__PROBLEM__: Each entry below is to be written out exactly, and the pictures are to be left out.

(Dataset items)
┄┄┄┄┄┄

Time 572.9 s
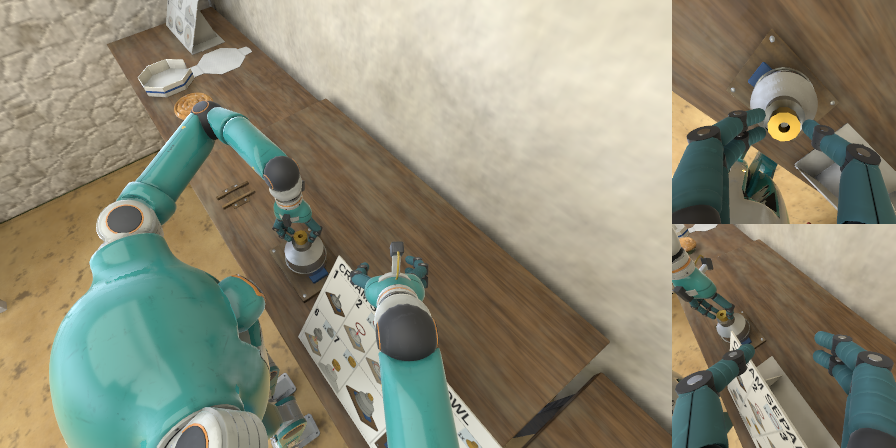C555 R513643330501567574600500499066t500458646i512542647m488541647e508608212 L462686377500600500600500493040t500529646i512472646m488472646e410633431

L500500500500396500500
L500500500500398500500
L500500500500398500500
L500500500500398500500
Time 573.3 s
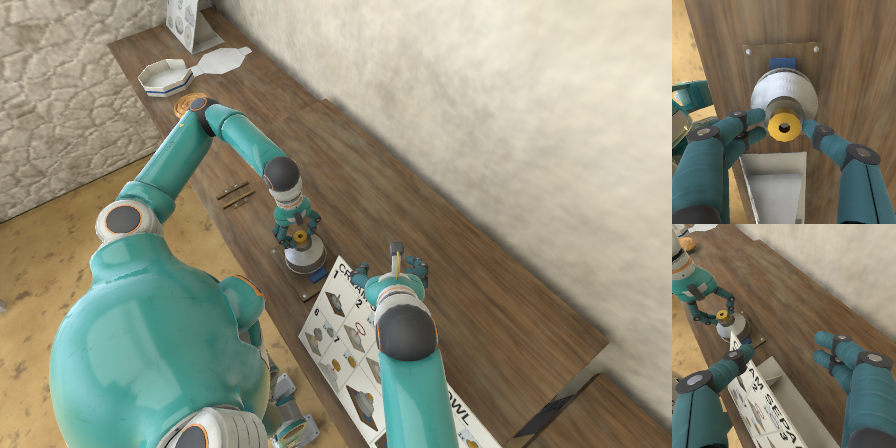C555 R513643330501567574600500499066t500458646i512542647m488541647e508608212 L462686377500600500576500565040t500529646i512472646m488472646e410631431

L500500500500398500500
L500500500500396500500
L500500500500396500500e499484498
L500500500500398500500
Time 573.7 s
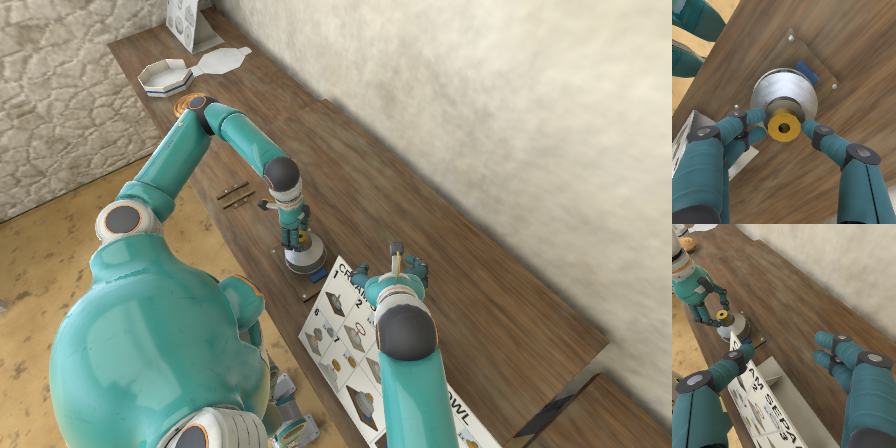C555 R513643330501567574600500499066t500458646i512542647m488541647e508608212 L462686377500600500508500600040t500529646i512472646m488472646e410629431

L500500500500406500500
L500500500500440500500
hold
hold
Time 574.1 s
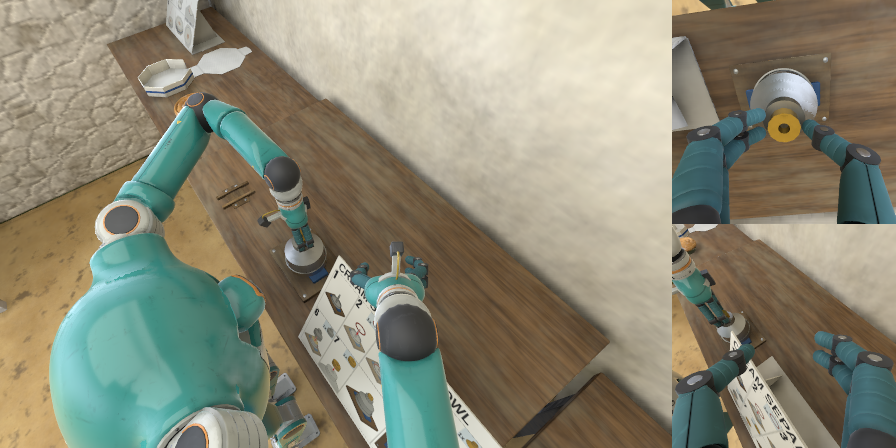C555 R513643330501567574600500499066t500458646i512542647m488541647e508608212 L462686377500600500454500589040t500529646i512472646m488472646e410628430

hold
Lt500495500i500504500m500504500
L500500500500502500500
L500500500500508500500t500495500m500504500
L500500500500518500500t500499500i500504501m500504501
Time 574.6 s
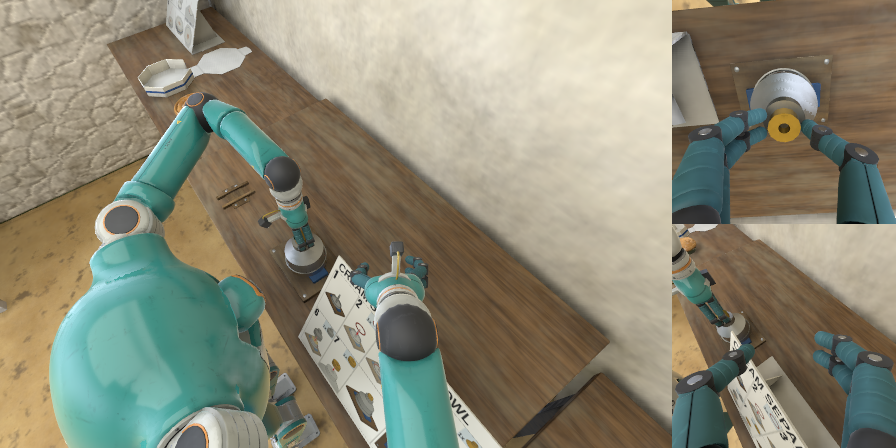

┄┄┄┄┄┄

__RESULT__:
Time 572.9 s
C555 R513643330501567574600500499066t500458646i512542647m488541647e508608212 L462686377500600500600500493040t500529646i512472646m488472646e410633431

L500500500500396500500
L500500500500398500500
L500500500500398500500
L500500500500398500500
Time 573.3 s
C555 R513643330501567574600500499066t500458646i512542647m488541647e508608212 L462686377500600500576500565040t500529646i512472646m488472646e410631431

L500500500500398500500
L500500500500396500500
L500500500500396500500e499484498
L500500500500398500500
Time 573.7 s
C555 R513643330501567574600500499066t500458646i512542647m488541647e508608212 L462686377500600500508500600040t500529646i512472646m488472646e410629431

L500500500500406500500
L500500500500440500500
hold
hold
Time 574.1 s
C555 R513643330501567574600500499066t500458646i512542647m488541647e508608212 L462686377500600500454500589040t500529646i512472646m488472646e410628430

hold
Lt500495500i500504500m500504500
L500500500500502500500
L500500500500508500500t500495500m500504500
L500500500500518500500t500499500i500504501m500504501
Time 574.6 s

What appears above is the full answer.